I’ve got 200 hams hanging now, about fifteen pounds each. That’s 3,000 pounds. Nick will pay me seventy dollars a pound when they’re ready, that’s just over $200,000, not counting the other parts...the shoulders, bellies and so on. Half the hams are ready now but they won’t all be ready for another six months at least. I gotta get Nick to take everything now, or maybe take some to other chefs... Blake was immersed in his thoughts as he approached the Tallulah River. Delivering hams for the 50-Forks dinner was just the beginning. Nick wanted hams cured the way his father had done it and on a regular basis. And he wanted to make sure that no other chef had access to those hams, those rare black-footed pigs. Blake exhaled as he tried to figure a way out of having to continue working with Nick.

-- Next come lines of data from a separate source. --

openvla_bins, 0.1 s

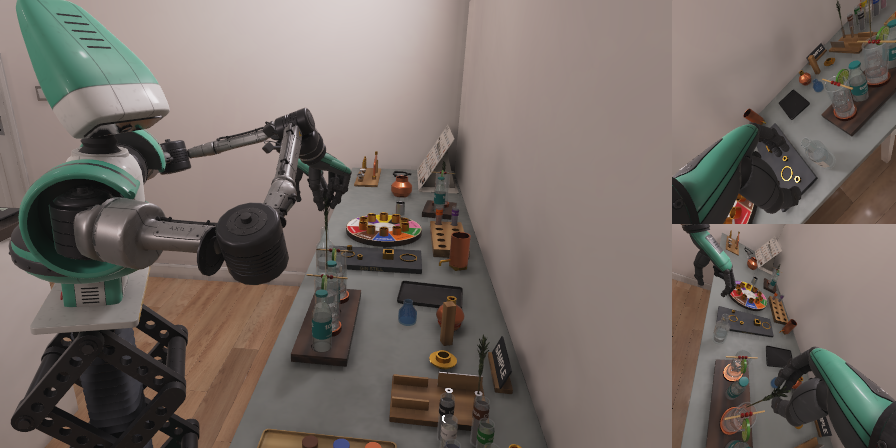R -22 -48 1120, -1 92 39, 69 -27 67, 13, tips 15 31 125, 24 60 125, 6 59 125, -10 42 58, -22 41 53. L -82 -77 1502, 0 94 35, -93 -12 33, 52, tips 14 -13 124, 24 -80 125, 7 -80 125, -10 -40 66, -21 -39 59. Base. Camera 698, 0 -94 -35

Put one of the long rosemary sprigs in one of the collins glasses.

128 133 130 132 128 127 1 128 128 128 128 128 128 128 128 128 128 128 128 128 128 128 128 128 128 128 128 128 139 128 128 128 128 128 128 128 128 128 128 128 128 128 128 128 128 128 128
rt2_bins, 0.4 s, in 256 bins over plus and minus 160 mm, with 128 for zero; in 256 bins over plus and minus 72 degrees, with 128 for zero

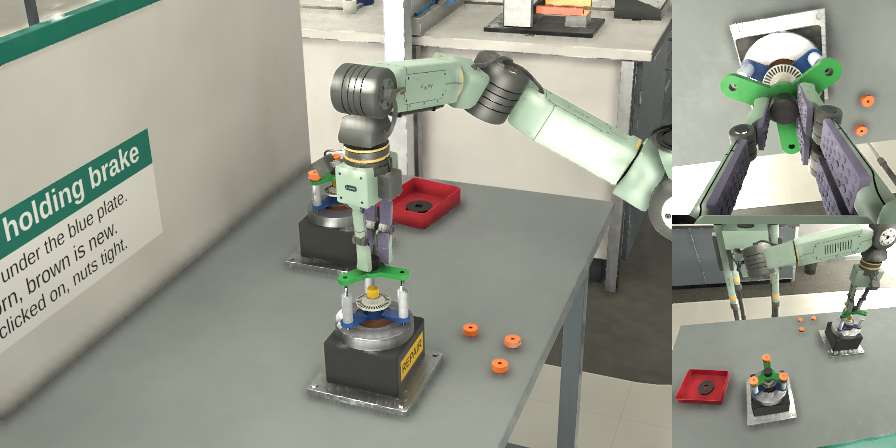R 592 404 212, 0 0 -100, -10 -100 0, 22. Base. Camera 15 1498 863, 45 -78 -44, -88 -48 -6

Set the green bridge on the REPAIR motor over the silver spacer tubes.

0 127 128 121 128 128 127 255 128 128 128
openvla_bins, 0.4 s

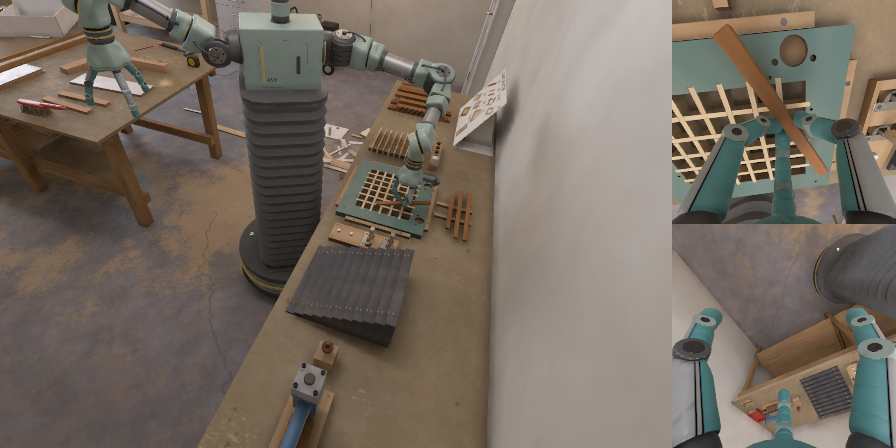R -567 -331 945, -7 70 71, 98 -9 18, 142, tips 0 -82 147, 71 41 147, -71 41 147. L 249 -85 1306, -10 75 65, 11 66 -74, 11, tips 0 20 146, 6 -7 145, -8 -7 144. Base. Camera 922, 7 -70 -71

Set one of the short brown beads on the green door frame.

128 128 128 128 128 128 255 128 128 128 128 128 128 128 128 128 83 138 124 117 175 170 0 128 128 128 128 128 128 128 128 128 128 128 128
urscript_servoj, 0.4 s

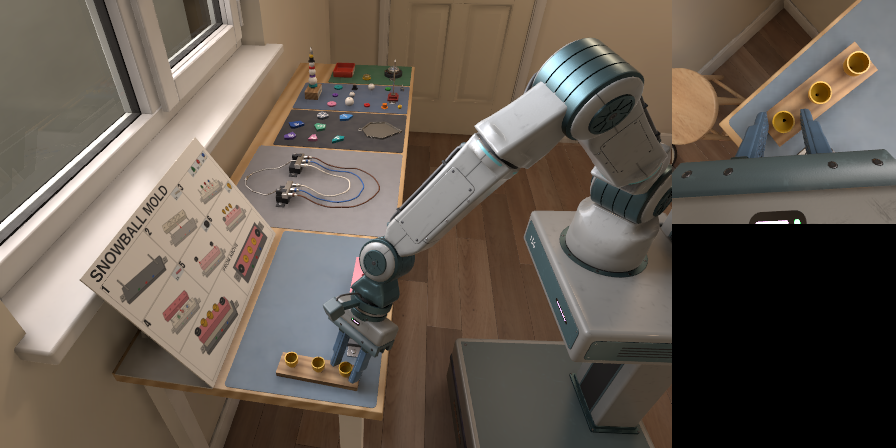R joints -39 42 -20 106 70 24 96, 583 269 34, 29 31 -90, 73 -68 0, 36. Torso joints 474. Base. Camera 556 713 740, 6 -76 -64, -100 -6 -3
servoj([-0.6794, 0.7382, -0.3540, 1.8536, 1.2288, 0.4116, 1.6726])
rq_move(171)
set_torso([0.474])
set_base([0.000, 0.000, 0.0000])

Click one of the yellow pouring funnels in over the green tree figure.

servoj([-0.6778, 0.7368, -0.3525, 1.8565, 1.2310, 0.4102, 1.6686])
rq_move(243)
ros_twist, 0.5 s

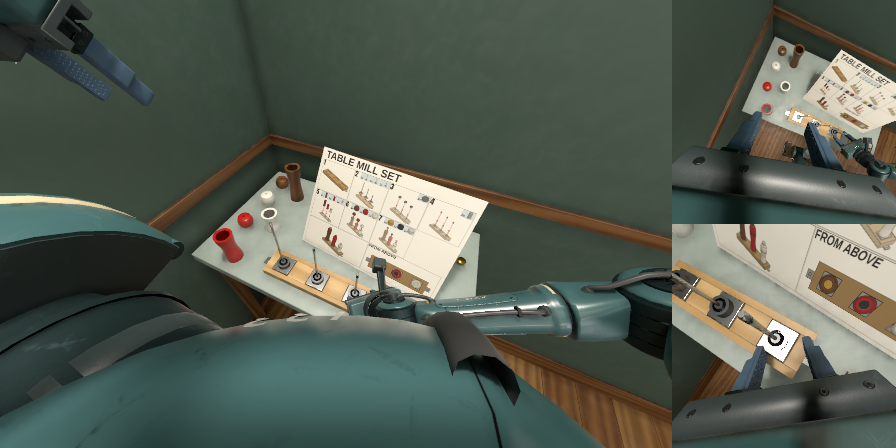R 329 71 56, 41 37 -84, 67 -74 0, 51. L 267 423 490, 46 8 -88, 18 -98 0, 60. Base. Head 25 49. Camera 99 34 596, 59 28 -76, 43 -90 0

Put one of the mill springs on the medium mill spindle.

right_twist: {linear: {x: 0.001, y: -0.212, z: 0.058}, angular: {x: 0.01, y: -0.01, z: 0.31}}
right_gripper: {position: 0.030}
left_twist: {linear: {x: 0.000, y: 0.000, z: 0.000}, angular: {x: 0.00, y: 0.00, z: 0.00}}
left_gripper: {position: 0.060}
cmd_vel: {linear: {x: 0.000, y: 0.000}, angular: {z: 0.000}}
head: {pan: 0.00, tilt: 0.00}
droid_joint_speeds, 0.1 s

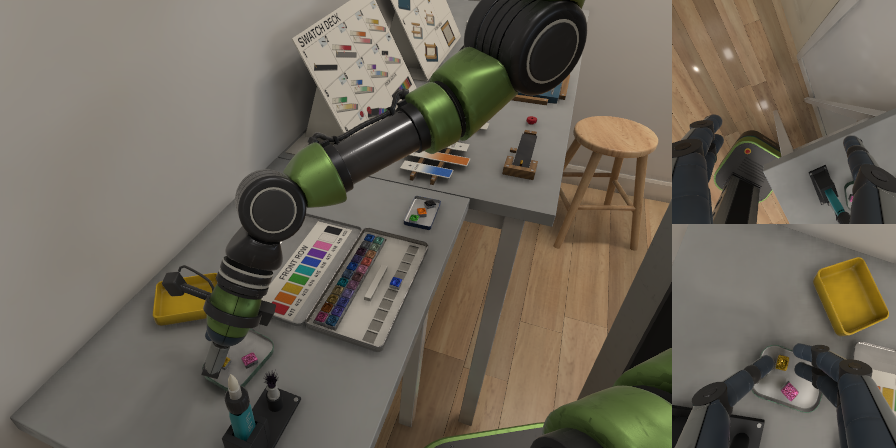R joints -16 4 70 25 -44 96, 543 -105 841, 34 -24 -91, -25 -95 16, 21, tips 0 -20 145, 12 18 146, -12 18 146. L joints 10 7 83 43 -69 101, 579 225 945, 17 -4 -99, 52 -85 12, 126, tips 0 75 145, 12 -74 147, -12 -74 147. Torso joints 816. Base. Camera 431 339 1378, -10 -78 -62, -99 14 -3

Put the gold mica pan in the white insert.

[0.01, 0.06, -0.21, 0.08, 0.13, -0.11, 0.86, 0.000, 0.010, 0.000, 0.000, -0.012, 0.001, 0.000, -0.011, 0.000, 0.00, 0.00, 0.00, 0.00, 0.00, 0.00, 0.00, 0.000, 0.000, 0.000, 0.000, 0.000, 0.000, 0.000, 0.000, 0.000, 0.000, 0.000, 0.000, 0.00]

He glanced in his rear view mirror and saw a rack on the top of the car behind him. Blake looked more closely to see that the rack was actually the lights of the sheriff’s vehicle. Instinct forced him upright. He corrected his posture and lifted his left hand to the wheel at the 10:00 position to face his right hand in the 2:00 position. He caught his breath and didn’t exhale, his throat instantly parched. What the hell do they want?
The car stayed on Blake’s tail about one hundred yards back, keeping its distance precise. Blake slowed a little and continued south. The sheriff’s car slowed to match Blake’s speed and stayed behind him. A trail of cars now followed the sheriff’s car as no one dared pass, even though Blake was now driving five miles per hour under the speed limit. He looked at his speedometer and pushed the accelerator slightly, increasing his speed to fifty-five. The train behind him kept pace.
Blake saw the fog rising from the Tallulah gorge ahead of him indicating that he was close to crossing the bridge, where he would leave Rabun county and enter Habersham County, out of the sheriff’s jurisdiction. JUST GET OFF MY TAIL! Blake screamed to himself. His pulse was rapid and his face was flush as he tried again to calm himself.